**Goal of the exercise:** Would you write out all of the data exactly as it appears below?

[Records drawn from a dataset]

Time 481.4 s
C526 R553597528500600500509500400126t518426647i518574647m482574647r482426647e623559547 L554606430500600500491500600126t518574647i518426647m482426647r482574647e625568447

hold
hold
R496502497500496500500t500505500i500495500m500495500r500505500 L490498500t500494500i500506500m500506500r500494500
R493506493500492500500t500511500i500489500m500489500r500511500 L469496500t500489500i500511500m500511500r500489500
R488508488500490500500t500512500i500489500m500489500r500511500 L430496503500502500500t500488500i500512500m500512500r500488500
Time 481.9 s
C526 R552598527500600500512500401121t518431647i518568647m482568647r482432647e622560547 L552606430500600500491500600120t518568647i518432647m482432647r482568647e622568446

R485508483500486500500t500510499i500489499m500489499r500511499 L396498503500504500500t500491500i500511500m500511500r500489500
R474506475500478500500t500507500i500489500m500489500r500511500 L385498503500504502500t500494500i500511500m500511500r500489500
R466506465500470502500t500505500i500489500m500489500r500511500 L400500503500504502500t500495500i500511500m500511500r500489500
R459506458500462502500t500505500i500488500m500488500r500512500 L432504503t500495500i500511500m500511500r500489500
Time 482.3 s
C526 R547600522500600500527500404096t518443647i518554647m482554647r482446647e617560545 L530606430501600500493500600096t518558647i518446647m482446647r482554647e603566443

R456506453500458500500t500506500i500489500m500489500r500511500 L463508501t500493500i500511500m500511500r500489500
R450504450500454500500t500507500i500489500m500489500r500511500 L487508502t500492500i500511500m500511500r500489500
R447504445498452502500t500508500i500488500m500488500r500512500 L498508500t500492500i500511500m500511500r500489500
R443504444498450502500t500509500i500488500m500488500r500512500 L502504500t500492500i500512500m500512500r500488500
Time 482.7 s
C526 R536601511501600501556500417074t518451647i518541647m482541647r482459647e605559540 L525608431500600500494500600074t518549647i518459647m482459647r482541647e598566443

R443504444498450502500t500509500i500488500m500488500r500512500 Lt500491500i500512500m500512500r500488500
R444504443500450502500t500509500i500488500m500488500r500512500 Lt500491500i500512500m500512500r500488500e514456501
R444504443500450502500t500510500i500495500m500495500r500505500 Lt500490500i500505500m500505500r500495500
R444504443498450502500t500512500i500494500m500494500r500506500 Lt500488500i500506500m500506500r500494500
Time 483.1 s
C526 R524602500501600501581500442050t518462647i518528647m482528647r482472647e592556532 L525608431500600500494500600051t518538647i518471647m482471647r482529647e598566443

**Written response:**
Time 481.4 s
C526 R553597528500600500509500400126t518426647i518574647m482574647r482426647e623559547 L554606430500600500491500600126t518574647i518426647m482426647r482574647e625568447

hold
hold
R496502497500496500500t500505500i500495500m500495500r500505500 L490498500t500494500i500506500m500506500r500494500
R493506493500492500500t500511500i500489500m500489500r500511500 L469496500t500489500i500511500m500511500r500489500
R488508488500490500500t500512500i500489500m500489500r500511500 L430496503500502500500t500488500i500512500m500512500r500488500
Time 481.9 s
C526 R552598527500600500512500401121t518431647i518568647m482568647r482432647e622560547 L552606430500600500491500600120t518568647i518432647m482432647r482568647e622568446

R485508483500486500500t500510499i500489499m500489499r500511499 L396498503500504500500t500491500i500511500m500511500r500489500
R474506475500478500500t500507500i500489500m500489500r500511500 L385498503500504502500t500494500i500511500m500511500r500489500
R466506465500470502500t500505500i500489500m500489500r500511500 L400500503500504502500t500495500i500511500m500511500r500489500
R459506458500462502500t500505500i500488500m500488500r500512500 L432504503t500495500i500511500m500511500r500489500
Time 482.3 s
C526 R547600522500600500527500404096t518443647i518554647m482554647r482446647e617560545 L530606430501600500493500600096t518558647i518446647m482446647r482554647e603566443

R456506453500458500500t500506500i500489500m500489500r500511500 L463508501t500493500i500511500m500511500r500489500
R450504450500454500500t500507500i500489500m500489500r500511500 L487508502t500492500i500511500m500511500r500489500
R447504445498452502500t500508500i500488500m500488500r500512500 L498508500t500492500i500511500m500511500r500489500
R443504444498450502500t500509500i500488500m500488500r500512500 L502504500t500492500i500512500m500512500r500488500
Time 482.7 s
C526 R536601511501600501556500417074t518451647i518541647m482541647r482459647e605559540 L525608431500600500494500600074t518549647i518459647m482459647r482541647e598566443

R443504444498450502500t500509500i500488500m500488500r500512500 Lt500491500i500512500m500512500r500488500
R444504443500450502500t500509500i500488500m500488500r500512500 Lt500491500i500512500m500512500r500488500e514456501
R444504443500450502500t500510500i500495500m500495500r500505500 Lt500490500i500505500m500505500r500495500
R444504443498450502500t500512500i500494500m500494500r500506500 Lt500488500i500506500m500506500r500494500
Time 483.1 s
C526 R524602500501600501581500442050t518462647i518528647m482528647r482472647e592556532 L525608431500600500494500600051t518538647i518471647m482471647r482529647e598566443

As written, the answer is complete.